As Joe says to Pip in Great Expectations, “Pip, dear old chap, life is made of ever so many partings welded together…Diwisions among such must come and must be met as they come.” 

Now that it has come, the women rise to meet this moment of division in the prescribed ways.  

They go to the tomb to undertake the practices of goodbye on behalf of all those who loved him.  

As they walk to the tomb, surely they are formulating their own personal final words to him, the ones they must speak now or forever hold. 

Except that, suddenly, it becomes clear that something has happened.  

Something.  

In the moment, it is hard to say just what. 

The stone has been rolled back, and someone who is not supposed to be there, is, and the body that is supposed to be there, isn’t.  

The other gospels come into the church’s life a bit later, and they describe the scene in far great detail—filling in the blanks, to some extent. 

In John’s understanding, Jesus himself appears.  

In Matthew and Luke, the arrival of the other disciples and their astonishment get extended treatment, so much so that the initial experience of the women can almost seem like a prologue.  

Not so, in Mark. 

His version focuses mostly on the women and their a-ha moment of discovery, rather than on the parts that come later, such as telling the others, or the whole group’s astonishment, or the later encounters with the risen Jesus. 

Actually, I really appreciate that about Mark.  

He seems to understand that faith is not some sort of obvious thing—that’s it’s not just a simple marshalling of the evidence, as if anyone who had been there would have had to become a disciple if they’d seen what was happening, because duh.  

The way he tells it, these disciples see what they see, but they don’t know what’s happening. 

Something internal has to happen so they do.  

Certainly, they don’t get (yet) that the inevitability of death has been overthrown. 

They don’t get (yet) that a new way of life is being established. 

They don’t get (yet) that for those who find new life in Jesus, the promise of God’s healing will forever seek to respond to the breakage of injustice and sin.  

These are all things that the church would learn to say about Easter and becauseof Easter.   

Instead, because Mark’s account leaves room for something internal that has to happen within each of us, it may come the closest to offering us actual Easter.

It makes space and trusts God to use it.  

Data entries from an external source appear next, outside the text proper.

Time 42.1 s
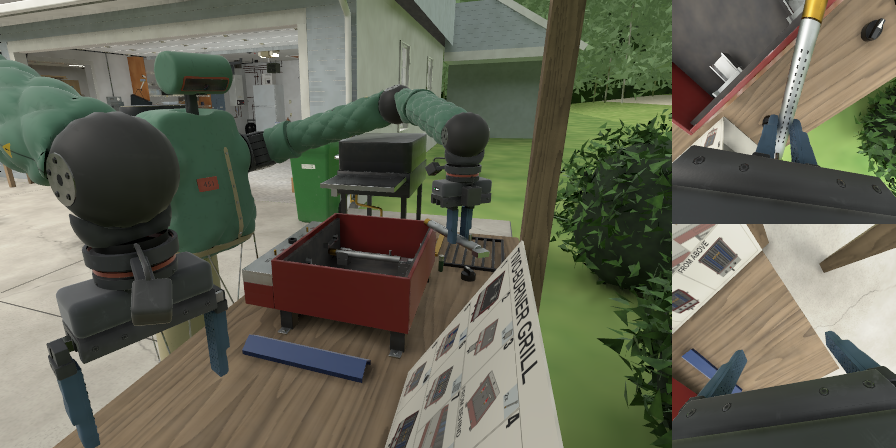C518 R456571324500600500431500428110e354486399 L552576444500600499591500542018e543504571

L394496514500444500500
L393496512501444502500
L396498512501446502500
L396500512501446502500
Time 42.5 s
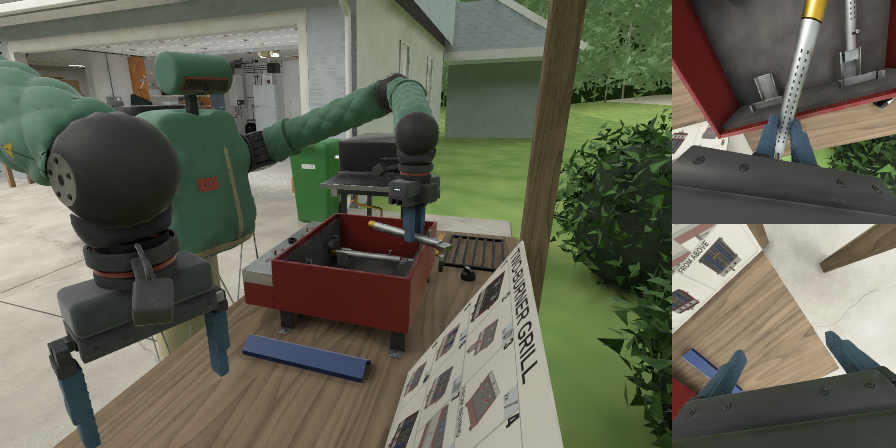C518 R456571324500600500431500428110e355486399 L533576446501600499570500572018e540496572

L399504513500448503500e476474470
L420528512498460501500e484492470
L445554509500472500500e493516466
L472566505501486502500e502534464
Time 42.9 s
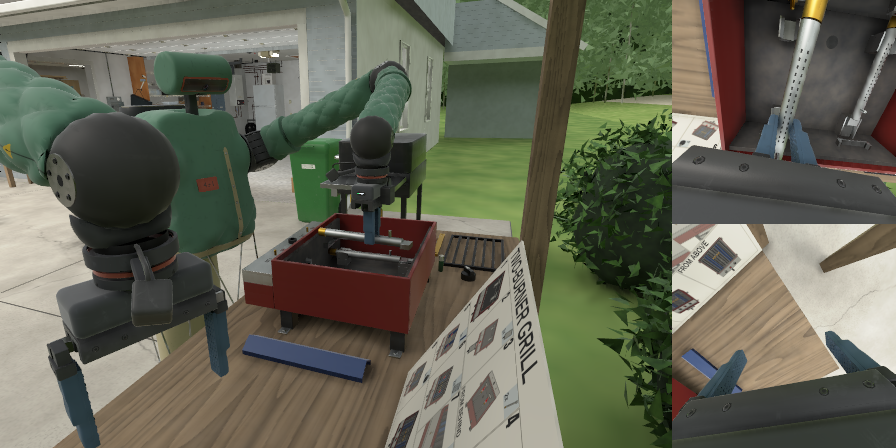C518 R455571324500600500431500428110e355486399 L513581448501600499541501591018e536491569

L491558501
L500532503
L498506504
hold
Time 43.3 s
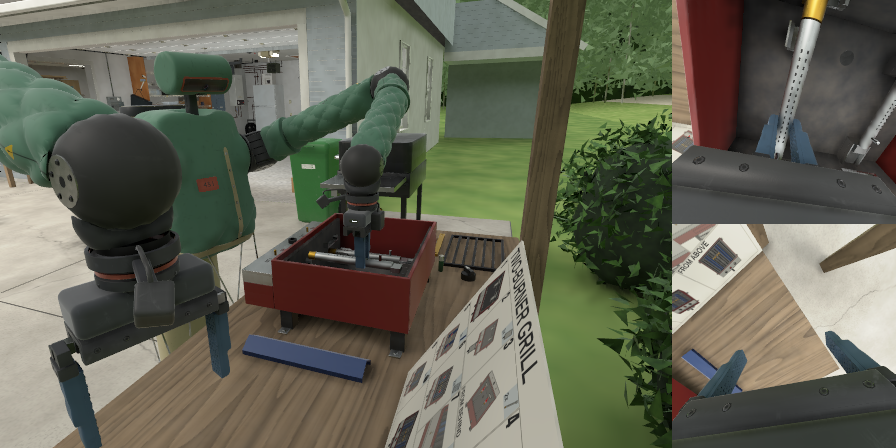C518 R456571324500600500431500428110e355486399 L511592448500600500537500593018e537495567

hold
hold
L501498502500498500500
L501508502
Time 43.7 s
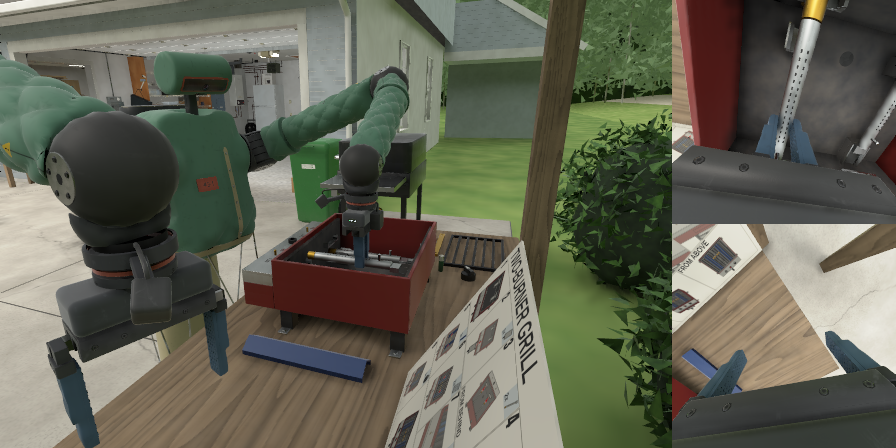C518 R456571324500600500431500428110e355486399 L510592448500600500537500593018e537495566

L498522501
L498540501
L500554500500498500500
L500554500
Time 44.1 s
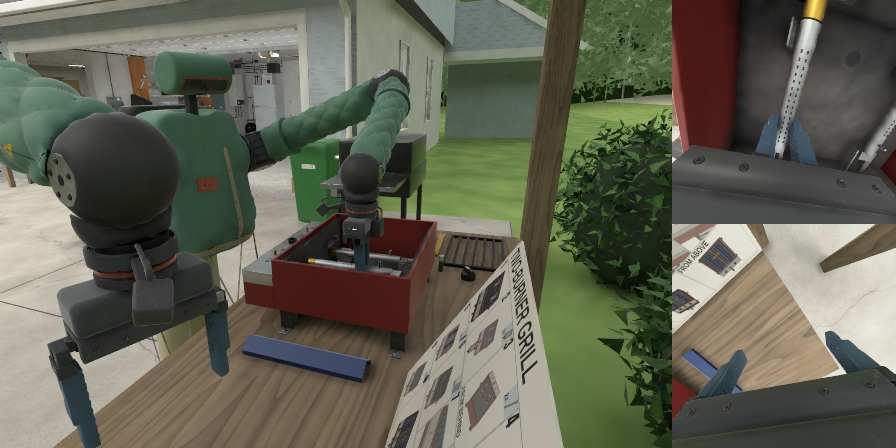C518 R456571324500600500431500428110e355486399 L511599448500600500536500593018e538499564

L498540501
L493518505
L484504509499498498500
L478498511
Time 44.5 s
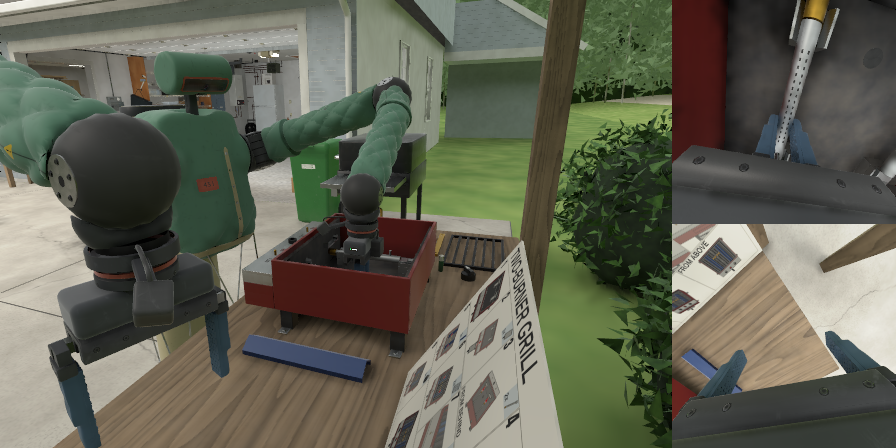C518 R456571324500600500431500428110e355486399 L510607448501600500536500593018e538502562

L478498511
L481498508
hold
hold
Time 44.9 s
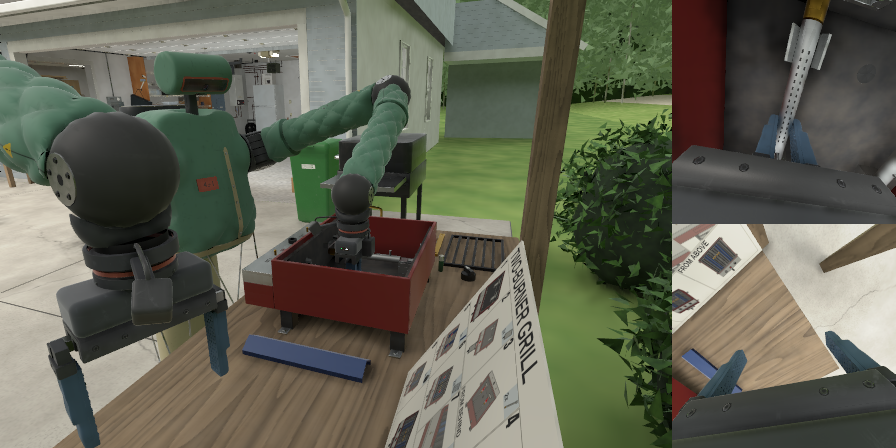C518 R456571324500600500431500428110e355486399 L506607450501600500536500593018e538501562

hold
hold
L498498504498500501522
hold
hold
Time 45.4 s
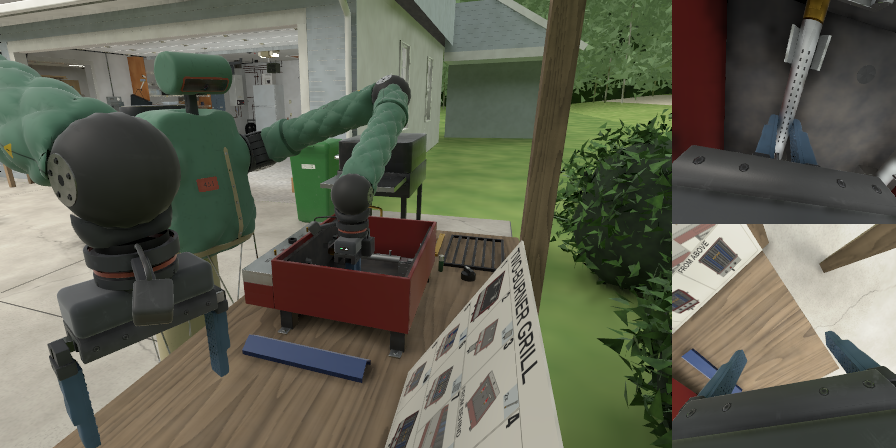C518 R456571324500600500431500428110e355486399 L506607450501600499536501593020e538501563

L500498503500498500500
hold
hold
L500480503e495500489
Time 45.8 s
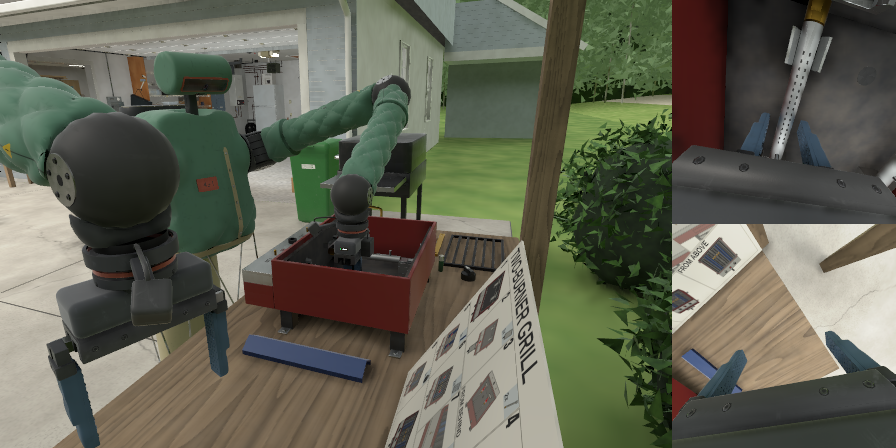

Because these things aren’t obvious. 

How could they be?  

And yet, for every person who crosses paths with a wind phone in some random churchyard and rolls their eyes, there’s somebody else – somebody who notices that phone and greets it with a laugh of recognition.

Almost in a dream, they pick up that heavy, old-school receiver, dial a phone number they haven’t thought of in years, walk the full scope of that long cord, plotz down on the ground, and speak themselves into a measure of peace.

Something internal happens.  

Faith’s understanding is that God comes into that space. 

No wonder, then that some spark of hope, some recognition of enduring connection catches up with them and fills that moment.  

The whole thing could not be less obvious and yet more real…more utterly true.   

Easter is like that.  

It’s a story about how God comes into the space of a lonely tomb and fills it with the power of new beginnings.  

It reminds us that the cords that bind us to life and to one another may be invisible, but they are unbreakable and far more than just our partings, welded together.    

Easter challenges us to start acting accordingly, most directly by making space for God’s healing and peace to touch all people and all things.  

In the days that followed that first Easter, the women who had visited the tomb would be filled, reminded, and challenged, too. 

Their own new beginning took shape as they came to find their voices and their Lord.  

As we celebrate Easter again this morning, may the same be said of us.  

Amen.  


[1] The quotations about the wind phone are all from Meg Dalton, “Connected By Love,” on the Connecticut Public Radio website, October 6, 2023.